We haven’t finished what started before Circe came through the door. The conversation. The confession. The moment when she pressed her hands to my chest and told me she wanted me without knowing what to do with it.

That conversation isn’t over. It’s just waiting.

“Stay alive,” she murmurs as she moves past. “We have things to discuss when this is over.”

Things to discuss. A future beyond the monastery. Beyond the burning. Beyond the blood that’s about to be spilled.

Two days ago, I didn’t have a future. Just work. Just the next execution. Just the slow erosion of purpose that’s been hollowing me out for decades.

Now I have something worth surviving for. Something worth killing for. Something that terrifies me as much as it draws me in.

The monastery’s stone corridors stretch ahead, dark and dangerous. Somewhere in them, a Keeper with doubts waits to be tested. Somewhere beyond them, an Abbot plans ceremonies that will create monsters. And everywhere, the Bloom waits—patient, hungry, ready to exploit any weakness.

I step into the darkness.

Arwen moves beside me, silent and sharp.

EIGHTEEN

ARWEN

The servant passages beneath the monastery are exactly as I left them.

I lead Zrynok through narrow corridors that smell of mold and forgotten things, following paths I memorized during countless midnight wanderings. The passages connect the kitchen to the laundry, the laundry to the dormitories, the dormitories to a dozen places the Keepers rarely think to patrol. The cult’s hierarchy depends on keeping prisoners too afraid to explore. Those of us who explored anyway found routes the faithful never knew existed.

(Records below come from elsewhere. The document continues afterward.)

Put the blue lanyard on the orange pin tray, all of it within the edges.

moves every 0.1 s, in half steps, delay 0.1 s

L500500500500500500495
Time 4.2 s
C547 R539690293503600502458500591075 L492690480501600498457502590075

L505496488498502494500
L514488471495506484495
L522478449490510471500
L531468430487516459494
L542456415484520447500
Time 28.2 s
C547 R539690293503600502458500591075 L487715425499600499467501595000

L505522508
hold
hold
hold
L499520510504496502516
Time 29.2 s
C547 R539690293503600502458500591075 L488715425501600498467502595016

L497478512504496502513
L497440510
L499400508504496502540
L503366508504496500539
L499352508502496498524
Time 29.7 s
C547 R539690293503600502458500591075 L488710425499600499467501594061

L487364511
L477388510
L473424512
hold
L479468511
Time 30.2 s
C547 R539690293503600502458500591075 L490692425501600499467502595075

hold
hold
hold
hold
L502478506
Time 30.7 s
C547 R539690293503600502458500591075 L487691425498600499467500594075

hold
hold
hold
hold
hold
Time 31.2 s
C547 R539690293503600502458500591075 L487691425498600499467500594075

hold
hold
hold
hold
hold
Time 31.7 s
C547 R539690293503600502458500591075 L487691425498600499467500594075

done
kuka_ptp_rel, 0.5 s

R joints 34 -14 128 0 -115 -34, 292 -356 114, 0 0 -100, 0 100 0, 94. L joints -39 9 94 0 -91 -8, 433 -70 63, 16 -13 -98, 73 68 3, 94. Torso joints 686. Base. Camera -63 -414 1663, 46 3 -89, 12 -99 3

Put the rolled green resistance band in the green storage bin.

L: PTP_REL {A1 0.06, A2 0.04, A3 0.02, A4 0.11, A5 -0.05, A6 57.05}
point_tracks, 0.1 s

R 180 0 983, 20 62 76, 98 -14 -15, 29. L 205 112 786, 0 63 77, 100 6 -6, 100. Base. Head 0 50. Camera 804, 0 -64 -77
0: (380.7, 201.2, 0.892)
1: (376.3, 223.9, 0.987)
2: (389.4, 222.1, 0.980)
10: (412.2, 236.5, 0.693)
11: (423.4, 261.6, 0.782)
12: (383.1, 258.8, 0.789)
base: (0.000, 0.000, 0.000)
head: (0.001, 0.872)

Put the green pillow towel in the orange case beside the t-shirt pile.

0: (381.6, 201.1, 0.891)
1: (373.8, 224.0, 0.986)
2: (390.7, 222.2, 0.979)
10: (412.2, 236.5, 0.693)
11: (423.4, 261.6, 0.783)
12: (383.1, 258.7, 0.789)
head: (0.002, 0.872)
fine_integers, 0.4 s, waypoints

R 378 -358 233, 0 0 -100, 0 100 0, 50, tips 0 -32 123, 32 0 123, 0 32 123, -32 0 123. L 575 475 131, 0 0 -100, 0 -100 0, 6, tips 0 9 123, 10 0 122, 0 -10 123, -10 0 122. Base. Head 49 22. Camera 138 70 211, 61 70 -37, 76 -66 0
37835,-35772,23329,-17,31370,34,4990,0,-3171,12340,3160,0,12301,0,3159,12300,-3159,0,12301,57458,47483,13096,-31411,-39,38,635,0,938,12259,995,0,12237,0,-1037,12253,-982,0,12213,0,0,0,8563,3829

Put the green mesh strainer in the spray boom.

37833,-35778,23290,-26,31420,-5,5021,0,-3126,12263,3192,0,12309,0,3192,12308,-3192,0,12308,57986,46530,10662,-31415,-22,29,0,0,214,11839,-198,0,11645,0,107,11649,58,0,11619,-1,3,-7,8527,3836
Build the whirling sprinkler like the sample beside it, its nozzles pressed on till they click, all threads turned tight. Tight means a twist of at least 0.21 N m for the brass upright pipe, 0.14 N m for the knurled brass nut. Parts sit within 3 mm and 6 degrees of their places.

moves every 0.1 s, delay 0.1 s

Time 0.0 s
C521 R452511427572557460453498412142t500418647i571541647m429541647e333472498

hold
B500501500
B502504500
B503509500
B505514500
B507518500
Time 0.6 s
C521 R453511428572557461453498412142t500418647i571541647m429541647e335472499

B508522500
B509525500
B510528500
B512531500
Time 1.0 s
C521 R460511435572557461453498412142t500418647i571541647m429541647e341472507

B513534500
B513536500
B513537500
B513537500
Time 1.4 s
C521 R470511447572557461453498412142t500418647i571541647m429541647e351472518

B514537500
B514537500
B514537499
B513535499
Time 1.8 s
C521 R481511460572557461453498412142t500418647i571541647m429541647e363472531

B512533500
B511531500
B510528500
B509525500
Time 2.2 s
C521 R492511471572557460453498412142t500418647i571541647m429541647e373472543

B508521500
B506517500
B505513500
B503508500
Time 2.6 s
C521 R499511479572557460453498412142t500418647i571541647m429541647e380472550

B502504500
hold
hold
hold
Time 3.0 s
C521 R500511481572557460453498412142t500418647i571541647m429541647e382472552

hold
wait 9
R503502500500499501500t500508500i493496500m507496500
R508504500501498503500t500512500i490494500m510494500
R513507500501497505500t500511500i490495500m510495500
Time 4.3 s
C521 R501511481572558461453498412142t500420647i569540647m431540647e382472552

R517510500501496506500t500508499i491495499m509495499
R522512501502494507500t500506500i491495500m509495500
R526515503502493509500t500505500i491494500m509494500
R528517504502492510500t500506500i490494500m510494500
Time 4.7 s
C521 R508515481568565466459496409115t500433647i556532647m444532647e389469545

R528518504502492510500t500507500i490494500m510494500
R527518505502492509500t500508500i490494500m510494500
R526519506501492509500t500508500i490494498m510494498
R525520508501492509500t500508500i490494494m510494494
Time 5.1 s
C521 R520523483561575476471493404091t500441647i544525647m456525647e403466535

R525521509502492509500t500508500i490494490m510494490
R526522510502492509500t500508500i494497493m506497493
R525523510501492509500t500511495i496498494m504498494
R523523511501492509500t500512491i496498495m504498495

“This feels wrong.” Zrynok’s voice is barely above a breath. Even that carries further than I’d like in these stone tunnels. “Too easy.”

“It’s not.”

“And Cael?”

“I showed him. Years ago, before his transformation.” The memory surfaces—Cael finding me in the kitchen passage after a particularly brutal conditioning session, asking if I was hurt, offering water from his own ration. I’d shown him the servant routes as payment for his kindness. “He never told anyone. Even after he became a Keeper.”

“That you know of.”

Fair point. I don’t know what Cael has or hasn’t revealed since his transformation. The boy who kept my secret might be gone entirely, replaced by an enforcer serving the Abbot without question.

But Circe’s message came back coded correctly—the cipher I taught her specifically for communicating with people we couldn’t trust completely. Cael agreed to meet. Alone. In the eastern storage cellar where the spore concentration stays low enough for extended conversation.

Either he’s genuinely doubting his masters, or he’s setting an elaborate trap.

“If this goes wrong,” I say without stopping, “you get out. Don’t wait for me. Don’t try to save me. The mission is more important than?—”

“No.”

The word lands hard. Final. I glance back at him—his bulk filling the narrow passage, his scarred face set in an expression I’ve learned to read as stubborn refusal.